Но погоди! Не означает ли это также, что зеленая жидкость предназначалась для того, чтобы я все забыл? И что по какой-то причине у меня оказался частичный иммунитет против нее? И теперь де Керадель хочет понять, до какого предела простирается этот иммунитет… сравнить мои воспоминания с действительностью?
Но остается блюдо; и дважды я видел страх в его глазах, когда к нему обращалась Дахут… все-таки между ними трещина… и мне нужно этим воспользоваться.
А может, кто-то другой, не Дахут, поместил блюдо рядом со мной?
Я вспомнил голос Ральстона, перешедший в жужжание мухи. Услышал, как Дик кричит мне:
— Берегись, берегись Дахут… освободи от Собирателя, Алан.
В комнате потемнело, как будто дождевые тучи спустились еще ниже, все заполнили тени.
Я сказал:
— Отпустите слуг, де Керадель. Я вам расскажу.

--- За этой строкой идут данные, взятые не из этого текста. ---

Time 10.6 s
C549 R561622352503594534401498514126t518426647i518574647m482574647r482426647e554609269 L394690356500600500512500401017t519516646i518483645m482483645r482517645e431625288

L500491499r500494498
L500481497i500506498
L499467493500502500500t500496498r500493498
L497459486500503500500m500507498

Я рассказал. Он слушал не прерывая, с неизменным выражением лица, бледные глаза время от времени поглядывали в окно, потом смотрел на меня. Когда я кончил, он с улыбкой спросил:
— Вы считаете это сном… или реальностью?
— Но вот это… — я указал на блюдо.
Он взял его и задумчиво стал рассматривать. Сказал:
— Предположим для начала, что ваш опыт реален. При этом я оказываюсь колдуном, волшебником, жрецом ада. И вас я не люблю. Не только не люблю, но и не доверяю вам. Меня не обманула ваша готовность участвовать в наших делах и целях. Я знаю, что вы пришли сюда только от страха перед тем, что может случиться с вашими друзьями. Короче, я знаю все о взаимоотношениях моей дочери с вами и о том, что из этого следует. Я мог бы… избавиться от вас. Очень легко. И избавился бы, если бы не одно препятствие. Любовь моей дочери к вам.

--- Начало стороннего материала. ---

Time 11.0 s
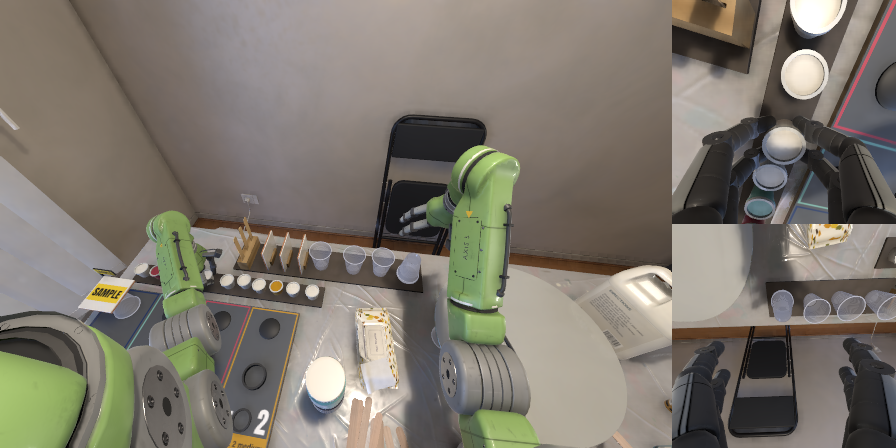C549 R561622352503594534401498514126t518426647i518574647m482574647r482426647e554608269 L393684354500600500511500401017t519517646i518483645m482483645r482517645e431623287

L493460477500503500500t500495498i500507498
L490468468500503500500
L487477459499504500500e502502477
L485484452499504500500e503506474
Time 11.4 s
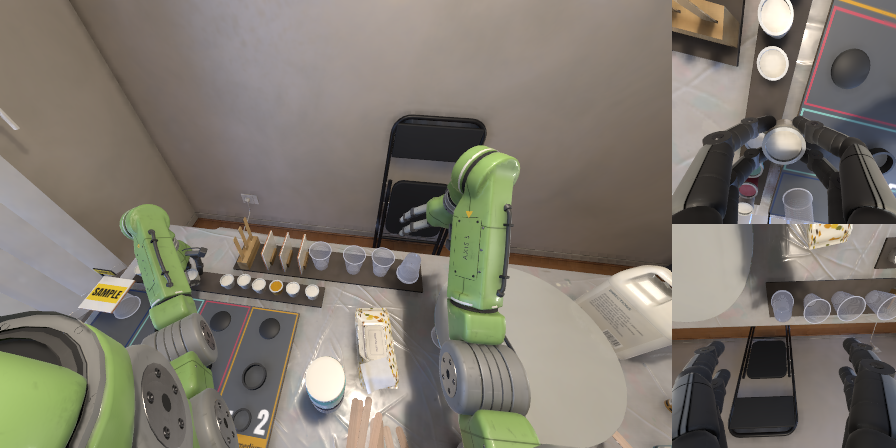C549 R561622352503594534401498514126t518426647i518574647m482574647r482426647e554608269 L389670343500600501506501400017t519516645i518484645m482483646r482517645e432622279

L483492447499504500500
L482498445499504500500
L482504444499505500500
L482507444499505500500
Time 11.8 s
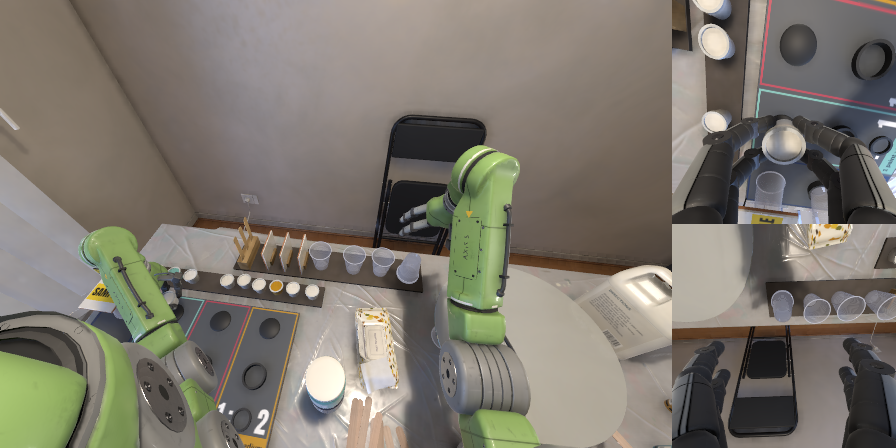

— Обращаясь к воспоминаниям ее далекого предка из Иса, превращая ее в древнюю Дахут, я, очевидно, не мог пользоваться только избранными воспоминаниями. Для моих целей они должны быть полными. Я должен восстановить их все. К несчастью, в их числе и владыка Карнака. К еще большему несчастью, она встретилась с вами, чьим отдаленным предком является все тот же владыка Карнака. Ваше уничтожение означало бы необходимость полностью перестраивать все мои планы. И это привело бы ее в ярость. Она стал бы мои врагом. Поэтому вы — не прекратили существовать. Ясно?